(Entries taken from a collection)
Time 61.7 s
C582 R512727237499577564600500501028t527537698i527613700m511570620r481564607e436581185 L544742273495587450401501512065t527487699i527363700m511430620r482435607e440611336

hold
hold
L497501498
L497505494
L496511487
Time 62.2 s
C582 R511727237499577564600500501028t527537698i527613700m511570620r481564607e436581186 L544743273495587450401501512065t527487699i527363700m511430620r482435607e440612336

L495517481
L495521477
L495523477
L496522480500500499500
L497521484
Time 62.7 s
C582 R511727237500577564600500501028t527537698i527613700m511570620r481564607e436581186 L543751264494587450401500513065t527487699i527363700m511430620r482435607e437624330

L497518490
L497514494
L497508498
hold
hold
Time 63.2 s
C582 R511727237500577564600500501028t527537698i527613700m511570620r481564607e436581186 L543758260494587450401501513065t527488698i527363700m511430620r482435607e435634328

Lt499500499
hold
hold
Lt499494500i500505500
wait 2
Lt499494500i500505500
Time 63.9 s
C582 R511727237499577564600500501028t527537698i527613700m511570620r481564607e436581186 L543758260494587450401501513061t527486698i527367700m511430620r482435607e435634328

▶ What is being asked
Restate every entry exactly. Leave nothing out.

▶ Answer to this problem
Time 61.7 s
C582 R512727237499577564600500501028t527537698i527613700m511570620r481564607e436581185 L544742273495587450401501512065t527487699i527363700m511430620r482435607e440611336

hold
hold
L497501498
L497505494
L496511487
Time 62.2 s
C582 R511727237499577564600500501028t527537698i527613700m511570620r481564607e436581186 L544743273495587450401501512065t527487699i527363700m511430620r482435607e440612336

L495517481
L495521477
L495523477
L496522480500500499500
L497521484
Time 62.7 s
C582 R511727237500577564600500501028t527537698i527613700m511570620r481564607e436581186 L543751264494587450401500513065t527487699i527363700m511430620r482435607e437624330

L497518490
L497514494
L497508498
hold
hold
Time 63.2 s
C582 R511727237500577564600500501028t527537698i527613700m511570620r481564607e436581186 L543758260494587450401501513065t527488698i527363700m511430620r482435607e435634328

Lt499500499
hold
hold
Lt499494500i500505500
wait 2
Lt499494500i500505500
Time 63.9 s
C582 R511727237499577564600500501028t527537698i527613700m511570620r481564607e436581186 L543758260494587450401501513061t527486698i527367700m511430620r482435607e435634328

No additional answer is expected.